- Born: Canada
- Education: Australian National University
- Known for: Improving the Care of HIV Persons
- Awards: Order of Canada, Royal Society of Canada
- Scientific career
- Fields: HIV/AIDS
- Workplaces: British Columbia Centre for Excellence in HIV/AIDS

= Robert S. Hogg =

Canadian HIV researcher, demographer, and professor

Robert S. Hogg is an HIV researcher focused on improving outcomes for people living with HIV/AIDS through the understanding of barriers to accessing HIV testing, treatment and care in Canada and globally. He is a senior research scientist and the former Director of the HIV/AIDS Drug Treatment Program at the B.C. Centre for Excellence in HIV/AIDS. He is a Simon Fraser University Distinguished Professor (the first to receive the title) and the Associate Dean of Research of the faculty of Health Sciences. He is a prolific and highly cited author with an H-index of 111 and over 1000 peer-reviewed papers. He is both a Member of the Order of Canada and a Fellow of the Canadian Academy of Health Sciences.

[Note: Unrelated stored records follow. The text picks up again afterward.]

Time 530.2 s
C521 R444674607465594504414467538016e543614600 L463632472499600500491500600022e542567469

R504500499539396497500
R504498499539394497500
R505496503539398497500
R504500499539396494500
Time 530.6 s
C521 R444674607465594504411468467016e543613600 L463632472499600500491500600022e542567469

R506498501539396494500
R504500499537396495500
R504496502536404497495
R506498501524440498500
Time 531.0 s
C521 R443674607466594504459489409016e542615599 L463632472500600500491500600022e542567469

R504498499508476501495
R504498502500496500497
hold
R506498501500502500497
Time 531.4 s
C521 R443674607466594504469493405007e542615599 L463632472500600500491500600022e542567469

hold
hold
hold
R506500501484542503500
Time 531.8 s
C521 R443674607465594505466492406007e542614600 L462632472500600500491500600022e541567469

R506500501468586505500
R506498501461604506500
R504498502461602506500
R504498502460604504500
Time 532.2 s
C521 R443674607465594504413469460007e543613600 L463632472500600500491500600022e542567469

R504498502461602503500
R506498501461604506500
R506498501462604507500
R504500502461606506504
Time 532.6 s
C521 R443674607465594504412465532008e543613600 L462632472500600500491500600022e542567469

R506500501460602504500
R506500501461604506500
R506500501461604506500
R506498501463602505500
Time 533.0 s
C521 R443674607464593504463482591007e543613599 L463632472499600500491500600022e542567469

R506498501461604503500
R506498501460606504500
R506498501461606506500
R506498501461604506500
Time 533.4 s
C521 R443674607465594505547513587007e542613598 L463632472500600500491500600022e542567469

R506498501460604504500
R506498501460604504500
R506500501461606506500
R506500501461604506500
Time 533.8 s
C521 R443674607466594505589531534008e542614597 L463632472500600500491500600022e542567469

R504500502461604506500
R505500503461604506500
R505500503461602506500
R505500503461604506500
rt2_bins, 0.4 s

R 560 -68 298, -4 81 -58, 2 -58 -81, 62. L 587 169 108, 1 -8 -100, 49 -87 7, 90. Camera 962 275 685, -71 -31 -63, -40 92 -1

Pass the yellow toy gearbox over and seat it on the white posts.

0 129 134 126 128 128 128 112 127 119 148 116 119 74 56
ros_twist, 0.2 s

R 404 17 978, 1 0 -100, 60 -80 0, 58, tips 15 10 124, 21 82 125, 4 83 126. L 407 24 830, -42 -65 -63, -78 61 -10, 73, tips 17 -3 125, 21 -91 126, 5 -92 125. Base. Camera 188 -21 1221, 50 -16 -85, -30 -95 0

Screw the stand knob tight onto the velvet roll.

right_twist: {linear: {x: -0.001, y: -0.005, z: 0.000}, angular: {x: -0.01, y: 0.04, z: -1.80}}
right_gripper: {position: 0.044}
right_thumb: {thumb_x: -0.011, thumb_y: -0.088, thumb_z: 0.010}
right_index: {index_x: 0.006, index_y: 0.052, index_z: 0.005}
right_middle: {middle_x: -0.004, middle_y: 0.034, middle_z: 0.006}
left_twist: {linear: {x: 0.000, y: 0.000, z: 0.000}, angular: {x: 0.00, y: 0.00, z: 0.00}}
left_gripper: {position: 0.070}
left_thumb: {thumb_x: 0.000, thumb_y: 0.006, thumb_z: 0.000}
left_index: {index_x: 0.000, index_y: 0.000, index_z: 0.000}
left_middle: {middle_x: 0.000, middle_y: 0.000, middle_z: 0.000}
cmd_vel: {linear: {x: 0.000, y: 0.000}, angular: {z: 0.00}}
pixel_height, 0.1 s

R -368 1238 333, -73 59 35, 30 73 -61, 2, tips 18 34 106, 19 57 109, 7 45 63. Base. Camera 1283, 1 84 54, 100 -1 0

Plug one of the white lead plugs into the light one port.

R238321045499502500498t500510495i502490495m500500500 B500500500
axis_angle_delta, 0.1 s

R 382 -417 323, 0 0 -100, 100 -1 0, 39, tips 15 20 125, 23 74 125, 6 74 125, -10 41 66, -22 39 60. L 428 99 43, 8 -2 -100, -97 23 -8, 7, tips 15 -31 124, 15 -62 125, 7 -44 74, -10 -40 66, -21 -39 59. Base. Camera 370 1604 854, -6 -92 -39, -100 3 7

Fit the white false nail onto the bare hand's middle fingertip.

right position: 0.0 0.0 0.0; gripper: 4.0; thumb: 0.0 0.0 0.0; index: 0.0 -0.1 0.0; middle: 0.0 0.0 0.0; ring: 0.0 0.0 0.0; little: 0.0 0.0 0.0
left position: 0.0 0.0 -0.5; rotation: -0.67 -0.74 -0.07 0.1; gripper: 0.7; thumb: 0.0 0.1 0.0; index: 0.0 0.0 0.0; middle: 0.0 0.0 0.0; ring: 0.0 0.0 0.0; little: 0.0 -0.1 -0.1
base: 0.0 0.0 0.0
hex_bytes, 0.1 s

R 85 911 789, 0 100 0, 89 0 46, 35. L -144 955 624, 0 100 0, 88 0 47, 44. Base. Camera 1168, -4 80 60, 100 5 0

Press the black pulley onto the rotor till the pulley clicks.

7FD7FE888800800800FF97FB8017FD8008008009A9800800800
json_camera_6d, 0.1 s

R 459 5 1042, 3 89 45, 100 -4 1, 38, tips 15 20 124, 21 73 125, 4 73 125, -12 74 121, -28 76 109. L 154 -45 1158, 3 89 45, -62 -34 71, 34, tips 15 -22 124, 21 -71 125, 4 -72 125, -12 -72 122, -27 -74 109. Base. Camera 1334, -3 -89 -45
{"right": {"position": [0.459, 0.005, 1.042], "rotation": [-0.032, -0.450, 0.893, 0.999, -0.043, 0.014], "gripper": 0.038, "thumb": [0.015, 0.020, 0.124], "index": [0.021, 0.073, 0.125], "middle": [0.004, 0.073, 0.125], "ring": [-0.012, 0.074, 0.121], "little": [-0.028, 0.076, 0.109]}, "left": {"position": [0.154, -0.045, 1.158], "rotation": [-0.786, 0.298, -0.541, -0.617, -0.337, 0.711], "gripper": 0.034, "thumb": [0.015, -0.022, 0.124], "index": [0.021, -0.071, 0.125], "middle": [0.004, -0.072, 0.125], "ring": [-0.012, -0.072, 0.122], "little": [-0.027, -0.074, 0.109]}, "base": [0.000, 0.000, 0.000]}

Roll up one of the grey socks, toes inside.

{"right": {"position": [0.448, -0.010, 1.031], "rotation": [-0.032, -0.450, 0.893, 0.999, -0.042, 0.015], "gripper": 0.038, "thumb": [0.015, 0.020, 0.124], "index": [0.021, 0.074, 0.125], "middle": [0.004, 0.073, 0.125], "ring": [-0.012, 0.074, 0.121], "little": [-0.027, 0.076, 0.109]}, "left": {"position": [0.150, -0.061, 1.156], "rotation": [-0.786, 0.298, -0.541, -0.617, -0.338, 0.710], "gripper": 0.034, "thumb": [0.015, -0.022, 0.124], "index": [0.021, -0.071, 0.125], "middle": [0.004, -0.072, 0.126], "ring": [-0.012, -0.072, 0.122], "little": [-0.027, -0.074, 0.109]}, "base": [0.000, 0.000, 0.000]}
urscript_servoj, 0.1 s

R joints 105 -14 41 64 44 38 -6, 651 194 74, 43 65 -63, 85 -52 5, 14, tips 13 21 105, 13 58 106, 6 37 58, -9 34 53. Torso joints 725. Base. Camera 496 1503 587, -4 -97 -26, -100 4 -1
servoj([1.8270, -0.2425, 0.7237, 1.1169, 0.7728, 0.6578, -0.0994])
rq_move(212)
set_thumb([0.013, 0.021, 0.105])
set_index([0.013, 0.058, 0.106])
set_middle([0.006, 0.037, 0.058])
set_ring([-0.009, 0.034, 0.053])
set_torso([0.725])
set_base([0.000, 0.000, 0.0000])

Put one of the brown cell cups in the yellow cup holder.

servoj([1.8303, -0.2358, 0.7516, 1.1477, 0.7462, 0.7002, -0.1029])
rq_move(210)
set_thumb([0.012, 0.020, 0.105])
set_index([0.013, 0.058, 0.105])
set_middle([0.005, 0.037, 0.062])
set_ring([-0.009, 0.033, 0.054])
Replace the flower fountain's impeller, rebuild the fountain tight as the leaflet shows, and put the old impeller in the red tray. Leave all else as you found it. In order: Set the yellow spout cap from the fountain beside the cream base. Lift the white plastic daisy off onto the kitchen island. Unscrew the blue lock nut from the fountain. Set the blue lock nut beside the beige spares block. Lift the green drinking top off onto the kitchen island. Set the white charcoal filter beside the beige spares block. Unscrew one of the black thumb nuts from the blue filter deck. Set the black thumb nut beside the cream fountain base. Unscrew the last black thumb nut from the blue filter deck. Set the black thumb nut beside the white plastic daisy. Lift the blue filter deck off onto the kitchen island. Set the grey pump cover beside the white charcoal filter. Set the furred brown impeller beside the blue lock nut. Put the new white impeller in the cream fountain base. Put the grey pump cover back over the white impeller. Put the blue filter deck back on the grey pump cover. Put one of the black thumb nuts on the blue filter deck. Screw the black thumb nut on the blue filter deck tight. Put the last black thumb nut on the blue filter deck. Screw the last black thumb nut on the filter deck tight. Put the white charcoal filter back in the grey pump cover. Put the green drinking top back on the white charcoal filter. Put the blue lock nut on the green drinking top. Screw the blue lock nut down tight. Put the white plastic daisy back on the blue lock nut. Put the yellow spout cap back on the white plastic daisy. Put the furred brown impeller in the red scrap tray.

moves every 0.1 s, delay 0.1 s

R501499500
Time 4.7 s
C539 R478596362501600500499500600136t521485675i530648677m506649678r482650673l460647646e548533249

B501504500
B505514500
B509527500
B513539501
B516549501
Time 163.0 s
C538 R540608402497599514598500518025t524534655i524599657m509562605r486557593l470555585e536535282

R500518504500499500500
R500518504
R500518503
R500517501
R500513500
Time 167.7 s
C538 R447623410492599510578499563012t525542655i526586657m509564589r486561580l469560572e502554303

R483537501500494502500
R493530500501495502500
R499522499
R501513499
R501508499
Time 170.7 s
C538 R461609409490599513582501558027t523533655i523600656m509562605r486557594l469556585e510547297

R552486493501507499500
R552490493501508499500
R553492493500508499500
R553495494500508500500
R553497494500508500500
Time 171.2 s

His research includes, access to care including at risk-groups including those that use drugs or men that have sex with men, antiretroviral therapy, and aging with HIV.

== Access to Care ==
Dr. Hogg's research has extensively covered access and barriers to care such as his 1998 senior author paper looking at barriers to the use of free antiretroviral therapy in injection drug users.

== Antiretroviral Therapy ==
Hogg has published extensively on antiretroviral therapy from their inception to current times such as looking at antiretrovirals' effect on mortality.

=== Drug resistance ===
Hogg's 2006 paper demonstrated that resistance to NNRTIs resulted in greater mortality than the development of resistance to protease inhibitors.

=== Treatment as prevention strategy ===

Hogg, Julio Montaner and others are original authors of the Treatment as prevention strategy (TasP). The Treatment as Prevention strategy is based on the premise that administering highly active antiretroviral therapy to all medically eligible HIV-positive individuals will decrease transmission rates.